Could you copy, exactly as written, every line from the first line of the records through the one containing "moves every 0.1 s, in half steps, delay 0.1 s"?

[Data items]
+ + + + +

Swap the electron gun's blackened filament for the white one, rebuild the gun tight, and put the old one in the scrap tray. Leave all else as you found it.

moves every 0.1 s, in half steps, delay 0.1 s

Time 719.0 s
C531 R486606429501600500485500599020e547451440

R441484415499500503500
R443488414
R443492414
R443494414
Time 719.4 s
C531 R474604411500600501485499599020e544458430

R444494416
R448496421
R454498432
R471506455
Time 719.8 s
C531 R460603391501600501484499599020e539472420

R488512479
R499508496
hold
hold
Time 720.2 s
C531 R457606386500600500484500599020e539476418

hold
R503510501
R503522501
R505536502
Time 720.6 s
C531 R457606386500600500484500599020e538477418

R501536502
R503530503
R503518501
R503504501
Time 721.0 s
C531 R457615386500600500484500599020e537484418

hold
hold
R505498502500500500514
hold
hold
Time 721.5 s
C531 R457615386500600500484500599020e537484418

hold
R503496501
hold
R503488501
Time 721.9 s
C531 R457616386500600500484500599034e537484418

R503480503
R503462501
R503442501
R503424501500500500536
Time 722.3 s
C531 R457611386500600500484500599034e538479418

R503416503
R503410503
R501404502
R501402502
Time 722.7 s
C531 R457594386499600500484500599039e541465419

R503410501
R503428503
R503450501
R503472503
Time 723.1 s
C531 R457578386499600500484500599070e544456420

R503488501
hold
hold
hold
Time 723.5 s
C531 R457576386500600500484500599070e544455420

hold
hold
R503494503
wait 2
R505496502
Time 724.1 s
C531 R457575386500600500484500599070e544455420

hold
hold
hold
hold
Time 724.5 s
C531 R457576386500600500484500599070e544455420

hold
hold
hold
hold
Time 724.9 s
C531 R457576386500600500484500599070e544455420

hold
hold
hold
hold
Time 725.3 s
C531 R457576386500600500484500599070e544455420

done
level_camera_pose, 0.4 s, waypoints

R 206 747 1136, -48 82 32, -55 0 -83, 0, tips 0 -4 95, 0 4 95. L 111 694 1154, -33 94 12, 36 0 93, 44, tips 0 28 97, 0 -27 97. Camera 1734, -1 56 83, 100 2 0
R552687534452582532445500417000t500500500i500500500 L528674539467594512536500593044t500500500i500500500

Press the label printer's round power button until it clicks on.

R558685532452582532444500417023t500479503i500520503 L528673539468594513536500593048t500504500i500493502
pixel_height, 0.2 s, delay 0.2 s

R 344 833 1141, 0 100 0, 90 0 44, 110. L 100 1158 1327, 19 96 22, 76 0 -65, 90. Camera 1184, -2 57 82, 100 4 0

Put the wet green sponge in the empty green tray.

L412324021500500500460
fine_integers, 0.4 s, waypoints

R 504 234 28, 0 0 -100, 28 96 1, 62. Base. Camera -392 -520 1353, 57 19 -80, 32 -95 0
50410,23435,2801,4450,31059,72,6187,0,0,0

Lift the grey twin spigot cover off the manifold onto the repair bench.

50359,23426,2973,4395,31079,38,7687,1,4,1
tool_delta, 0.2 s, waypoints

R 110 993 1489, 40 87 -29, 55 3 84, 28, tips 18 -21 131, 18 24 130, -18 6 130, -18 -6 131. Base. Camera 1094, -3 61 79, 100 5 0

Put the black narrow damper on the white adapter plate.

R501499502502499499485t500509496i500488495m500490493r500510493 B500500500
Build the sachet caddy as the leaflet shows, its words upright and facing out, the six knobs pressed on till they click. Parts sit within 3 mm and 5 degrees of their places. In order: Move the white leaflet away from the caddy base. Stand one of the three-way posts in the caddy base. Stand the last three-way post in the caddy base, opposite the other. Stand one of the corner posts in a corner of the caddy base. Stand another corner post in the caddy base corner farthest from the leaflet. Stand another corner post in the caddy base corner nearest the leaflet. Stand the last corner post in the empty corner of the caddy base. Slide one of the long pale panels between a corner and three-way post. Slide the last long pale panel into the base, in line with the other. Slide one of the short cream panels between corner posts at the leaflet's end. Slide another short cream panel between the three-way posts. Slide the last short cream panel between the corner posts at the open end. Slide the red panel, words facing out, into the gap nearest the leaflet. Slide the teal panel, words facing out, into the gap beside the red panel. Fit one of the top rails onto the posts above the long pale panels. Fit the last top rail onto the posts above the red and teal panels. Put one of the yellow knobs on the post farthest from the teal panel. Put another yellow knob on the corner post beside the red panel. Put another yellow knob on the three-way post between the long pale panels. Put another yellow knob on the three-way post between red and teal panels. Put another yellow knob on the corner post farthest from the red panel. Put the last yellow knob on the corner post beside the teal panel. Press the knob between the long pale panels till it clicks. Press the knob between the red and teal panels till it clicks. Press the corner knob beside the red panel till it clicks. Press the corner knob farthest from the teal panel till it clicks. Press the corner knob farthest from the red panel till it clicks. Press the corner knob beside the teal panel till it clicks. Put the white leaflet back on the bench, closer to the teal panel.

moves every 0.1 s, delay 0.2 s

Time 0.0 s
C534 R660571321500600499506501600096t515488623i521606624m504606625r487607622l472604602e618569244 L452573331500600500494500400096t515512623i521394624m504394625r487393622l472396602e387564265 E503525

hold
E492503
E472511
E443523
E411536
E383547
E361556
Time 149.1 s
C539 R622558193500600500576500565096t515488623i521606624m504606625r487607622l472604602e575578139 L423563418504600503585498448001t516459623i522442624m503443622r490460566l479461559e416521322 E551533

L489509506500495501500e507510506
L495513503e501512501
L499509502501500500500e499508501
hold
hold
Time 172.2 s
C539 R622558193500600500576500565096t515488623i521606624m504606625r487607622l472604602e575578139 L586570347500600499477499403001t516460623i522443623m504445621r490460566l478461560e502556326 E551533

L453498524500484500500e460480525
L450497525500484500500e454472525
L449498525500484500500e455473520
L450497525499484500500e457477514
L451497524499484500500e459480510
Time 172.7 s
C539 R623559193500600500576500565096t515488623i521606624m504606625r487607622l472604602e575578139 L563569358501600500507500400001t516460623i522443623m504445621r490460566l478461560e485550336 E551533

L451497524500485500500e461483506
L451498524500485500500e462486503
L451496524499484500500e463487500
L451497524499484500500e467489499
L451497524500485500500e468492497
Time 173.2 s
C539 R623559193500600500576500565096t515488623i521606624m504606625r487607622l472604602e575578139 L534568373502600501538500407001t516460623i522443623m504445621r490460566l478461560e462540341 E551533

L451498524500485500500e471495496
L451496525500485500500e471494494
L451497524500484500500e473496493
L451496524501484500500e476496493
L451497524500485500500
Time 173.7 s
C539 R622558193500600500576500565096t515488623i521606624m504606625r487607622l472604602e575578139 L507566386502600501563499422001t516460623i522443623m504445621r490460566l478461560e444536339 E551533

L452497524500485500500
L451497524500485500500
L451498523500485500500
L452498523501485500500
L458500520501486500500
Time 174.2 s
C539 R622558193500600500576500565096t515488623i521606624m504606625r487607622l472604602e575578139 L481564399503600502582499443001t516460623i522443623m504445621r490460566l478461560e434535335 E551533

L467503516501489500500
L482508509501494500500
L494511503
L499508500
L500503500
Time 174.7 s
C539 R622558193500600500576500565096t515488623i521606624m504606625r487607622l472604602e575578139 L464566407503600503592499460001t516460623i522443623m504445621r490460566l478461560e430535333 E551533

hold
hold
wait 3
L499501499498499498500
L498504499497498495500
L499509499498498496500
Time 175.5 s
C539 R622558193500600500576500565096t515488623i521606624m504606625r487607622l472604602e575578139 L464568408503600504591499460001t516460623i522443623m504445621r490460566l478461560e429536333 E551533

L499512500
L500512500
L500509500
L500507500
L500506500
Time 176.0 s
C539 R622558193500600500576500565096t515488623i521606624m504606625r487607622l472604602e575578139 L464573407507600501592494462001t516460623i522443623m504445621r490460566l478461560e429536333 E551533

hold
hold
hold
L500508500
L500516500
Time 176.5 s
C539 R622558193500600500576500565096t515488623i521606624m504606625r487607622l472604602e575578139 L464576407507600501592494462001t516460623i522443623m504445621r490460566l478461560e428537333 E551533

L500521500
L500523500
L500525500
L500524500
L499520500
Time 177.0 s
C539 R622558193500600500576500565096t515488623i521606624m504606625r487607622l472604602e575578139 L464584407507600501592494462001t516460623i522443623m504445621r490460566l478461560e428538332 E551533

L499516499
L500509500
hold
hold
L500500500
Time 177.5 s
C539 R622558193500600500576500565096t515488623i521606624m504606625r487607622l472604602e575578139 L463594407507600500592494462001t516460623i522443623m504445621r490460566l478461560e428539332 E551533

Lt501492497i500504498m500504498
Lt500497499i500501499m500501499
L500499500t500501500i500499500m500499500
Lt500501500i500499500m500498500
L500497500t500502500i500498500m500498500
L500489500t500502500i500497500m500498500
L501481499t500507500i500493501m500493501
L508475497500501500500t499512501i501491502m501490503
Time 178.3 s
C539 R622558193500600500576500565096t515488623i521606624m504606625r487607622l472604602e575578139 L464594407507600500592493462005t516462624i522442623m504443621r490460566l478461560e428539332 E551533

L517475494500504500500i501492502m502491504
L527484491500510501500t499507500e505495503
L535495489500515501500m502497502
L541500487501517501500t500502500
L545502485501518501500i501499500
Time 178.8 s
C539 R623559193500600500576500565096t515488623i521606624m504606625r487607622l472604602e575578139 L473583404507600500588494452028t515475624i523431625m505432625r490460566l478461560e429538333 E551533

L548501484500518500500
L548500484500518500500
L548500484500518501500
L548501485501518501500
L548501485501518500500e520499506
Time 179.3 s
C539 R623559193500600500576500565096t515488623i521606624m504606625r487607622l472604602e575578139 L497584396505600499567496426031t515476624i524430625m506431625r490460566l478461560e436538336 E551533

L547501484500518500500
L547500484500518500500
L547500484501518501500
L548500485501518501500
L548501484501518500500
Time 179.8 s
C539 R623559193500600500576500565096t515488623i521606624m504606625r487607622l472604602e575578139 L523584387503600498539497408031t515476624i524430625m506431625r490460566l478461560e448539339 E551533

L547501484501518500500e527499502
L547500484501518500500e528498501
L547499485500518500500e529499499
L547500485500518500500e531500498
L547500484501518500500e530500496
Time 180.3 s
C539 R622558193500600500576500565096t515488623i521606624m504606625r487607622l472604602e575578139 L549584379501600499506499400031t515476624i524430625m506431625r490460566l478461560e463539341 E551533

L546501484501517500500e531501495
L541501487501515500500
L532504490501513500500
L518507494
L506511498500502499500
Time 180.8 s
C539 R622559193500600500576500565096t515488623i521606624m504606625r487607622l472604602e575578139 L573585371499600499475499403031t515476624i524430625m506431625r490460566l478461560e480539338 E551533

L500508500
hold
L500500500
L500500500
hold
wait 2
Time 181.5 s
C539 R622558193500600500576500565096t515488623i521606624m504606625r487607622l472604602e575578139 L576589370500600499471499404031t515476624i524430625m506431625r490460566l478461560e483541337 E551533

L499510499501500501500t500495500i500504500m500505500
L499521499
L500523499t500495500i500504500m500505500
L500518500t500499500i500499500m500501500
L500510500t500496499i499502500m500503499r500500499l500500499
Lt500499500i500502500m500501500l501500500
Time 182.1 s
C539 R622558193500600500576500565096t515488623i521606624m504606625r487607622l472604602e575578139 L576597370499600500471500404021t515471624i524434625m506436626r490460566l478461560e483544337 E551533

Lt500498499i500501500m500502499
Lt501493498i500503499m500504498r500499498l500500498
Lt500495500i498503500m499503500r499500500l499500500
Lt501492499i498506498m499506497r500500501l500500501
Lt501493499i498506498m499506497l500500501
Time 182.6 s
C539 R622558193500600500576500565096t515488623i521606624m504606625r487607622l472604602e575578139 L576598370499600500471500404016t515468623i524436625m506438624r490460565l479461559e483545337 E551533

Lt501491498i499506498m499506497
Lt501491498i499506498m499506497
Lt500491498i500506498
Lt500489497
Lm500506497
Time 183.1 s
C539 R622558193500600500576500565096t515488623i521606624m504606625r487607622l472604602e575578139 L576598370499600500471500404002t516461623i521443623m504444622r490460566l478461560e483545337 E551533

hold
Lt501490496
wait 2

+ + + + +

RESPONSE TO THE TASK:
Swap the electron gun's blackened filament for the white one, rebuild the gun tight, and put the old one in the scrap tray. Leave all else as you found it.

moves every 0.1 s, in half steps, delay 0.1 s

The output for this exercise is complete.